Ain­si, par exemple, Anne Brun, montre com­ment un enfant autiste de huit ans pris en charge par deux psy­cho­logues, dans un dis­po­si­tif asso­ciant patau­geoire et miroir, va peu à peu se construire une image de soi uni­fiée et dif­fé­ren­ciée. C’est par l’accordage, le par­tage d’affects, le dia­logue sen­so­ri-moteur au plus près du patient que ses thé­ra­peutes vont lui per­mettre la reprise de son déve­lop­pe­ment.

 Dans cer­tains dis­po­si­tifs de soin, il est pro­po­sé aux patients de regar­der des images (lec­ture de livres illus­trés, vision­nage de film). L’idée est de leur offrir un sup­port pour les aider à se figu­rer ce qu’ils ne par­viennent pas à pen­ser. Ou aider à libé­rer la parole, dans un groupe par exemple. Dans d’autres dis­po­si­tifs, le mou­ve­ment est inverse : une feuille blanche, par exemple, pour que le patient puisse y pro­je­ter ce qu’il a dans la tête (des­sin, pein­ture). 

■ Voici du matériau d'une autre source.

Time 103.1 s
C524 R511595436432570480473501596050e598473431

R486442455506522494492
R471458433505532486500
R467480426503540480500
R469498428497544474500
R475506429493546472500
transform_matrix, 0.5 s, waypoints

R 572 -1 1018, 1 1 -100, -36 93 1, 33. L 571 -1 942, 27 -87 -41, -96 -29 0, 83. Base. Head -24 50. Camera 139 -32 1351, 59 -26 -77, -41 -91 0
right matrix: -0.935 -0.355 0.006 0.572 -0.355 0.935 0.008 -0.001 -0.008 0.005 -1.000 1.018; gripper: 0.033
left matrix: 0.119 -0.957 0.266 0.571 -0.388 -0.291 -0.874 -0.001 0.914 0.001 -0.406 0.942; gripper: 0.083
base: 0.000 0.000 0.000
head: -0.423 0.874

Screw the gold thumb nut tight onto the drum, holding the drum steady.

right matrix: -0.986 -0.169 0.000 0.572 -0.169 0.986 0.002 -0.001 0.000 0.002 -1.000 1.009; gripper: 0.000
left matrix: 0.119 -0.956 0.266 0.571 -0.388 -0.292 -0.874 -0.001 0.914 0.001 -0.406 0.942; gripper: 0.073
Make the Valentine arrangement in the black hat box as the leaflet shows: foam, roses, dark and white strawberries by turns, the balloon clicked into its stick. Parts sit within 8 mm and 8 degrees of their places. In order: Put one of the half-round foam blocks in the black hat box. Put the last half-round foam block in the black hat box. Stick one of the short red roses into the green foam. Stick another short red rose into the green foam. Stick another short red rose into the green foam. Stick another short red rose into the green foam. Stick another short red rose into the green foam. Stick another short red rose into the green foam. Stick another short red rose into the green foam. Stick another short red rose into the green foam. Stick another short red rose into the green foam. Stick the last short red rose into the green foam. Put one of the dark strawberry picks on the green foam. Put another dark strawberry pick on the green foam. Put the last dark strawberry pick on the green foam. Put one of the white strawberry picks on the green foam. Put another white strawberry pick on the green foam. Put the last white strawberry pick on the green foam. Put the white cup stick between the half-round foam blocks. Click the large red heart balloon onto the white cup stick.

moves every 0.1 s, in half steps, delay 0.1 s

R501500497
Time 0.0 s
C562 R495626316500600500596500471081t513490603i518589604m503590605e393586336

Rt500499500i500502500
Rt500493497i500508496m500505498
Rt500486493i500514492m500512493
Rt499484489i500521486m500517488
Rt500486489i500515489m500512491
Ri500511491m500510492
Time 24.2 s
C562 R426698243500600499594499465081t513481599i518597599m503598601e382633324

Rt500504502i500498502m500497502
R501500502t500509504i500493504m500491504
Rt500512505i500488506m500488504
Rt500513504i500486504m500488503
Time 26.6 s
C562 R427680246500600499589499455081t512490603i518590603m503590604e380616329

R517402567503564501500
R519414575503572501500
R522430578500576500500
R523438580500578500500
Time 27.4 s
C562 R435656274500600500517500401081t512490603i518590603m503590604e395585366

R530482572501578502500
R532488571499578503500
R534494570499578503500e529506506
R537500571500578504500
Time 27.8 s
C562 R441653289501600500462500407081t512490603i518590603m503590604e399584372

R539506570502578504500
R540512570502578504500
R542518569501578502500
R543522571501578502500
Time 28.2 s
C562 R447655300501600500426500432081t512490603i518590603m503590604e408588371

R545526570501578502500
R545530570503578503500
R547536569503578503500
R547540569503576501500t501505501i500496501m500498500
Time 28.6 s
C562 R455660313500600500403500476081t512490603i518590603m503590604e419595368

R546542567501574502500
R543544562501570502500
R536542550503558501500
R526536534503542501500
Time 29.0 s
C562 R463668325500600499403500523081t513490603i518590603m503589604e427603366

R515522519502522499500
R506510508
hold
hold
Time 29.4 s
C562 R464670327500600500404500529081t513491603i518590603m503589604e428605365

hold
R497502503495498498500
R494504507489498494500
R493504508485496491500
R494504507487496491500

Le psy­cho­drame ana­ly­tique offre, lui, les deux mou­ve­ments en même temps. Le patient pro­pose une scène à jouer. L’image vient donc de lui au départ, mais il va, en retour, avoir à en regar­der une autre, un peu dif­fé­rente puisqu’il va se voir jouer la scène avec des co-thé­ra­peutes. Que le mou­ve­ment parte de l’image du dedans ou de l’image du dehors, l’essentiel est qu’il y ait du mou­ve­ment, du jeu. « L’image seule ne gué­rit pas »écrit Her­vé Cha­pel­lière ; l’image peut être une pre­mière mise en forme de ce qui sans elle avait du mal à se pen­ser, mais c’est par la reprise dans le tra­vail ana­ly­tique que la « gué­ri­son » pour­ra adve­nir. « L’image a besoin des mots » conclut-il.

Ici, les auteurs-thé­ra­peutes (ortho­pho­niste, psy­chiatre, ergo­thé­ra­peute, psy­cha­na­lyste, psy­cho­logue) nous donnent à voir com­ment ils aident leurs patients à jouer avec les images (concrètes et méta­pho­riques). C’est dans la rela­tion trans­fé­ro-contre-trans­fé­ren­tielle, en étant au plus près du patient et ados­sé à un solide bagage théo­ri­co-cli­nique, qu’ils nous rendent compte de la finesse de leurs ajus­te­ments. On res­sort de la lec­ture de Jouer avec les images, enri­chi d’une palette de cou­leurs, d’images et d’idées pour pen­ser la vie psy­chique, nos patients et leurs trai­te­ments. 

Pour finir, celles et ceux qui aiment Claude Pon­ti d’un amour « gros comme une mon­tagne par-des­sus une mon­tagne et pro­fond comme un océan dans un océan » auront le plai­sir de lire son inter­view où il dit se « mettre au ser­vice de l’histoire du des­sous ». Et pour les autres, sans doute, l’envie de le décou­vrir.

Jouer avec les images, sous la direc­tion de Sarah Byd­lows­ki, Éric Cor­bo­besse et Pierre Denis. L’en­fant, la psy­chia­trie et le psy­cha­na­lyste – Centre Alfred Binet.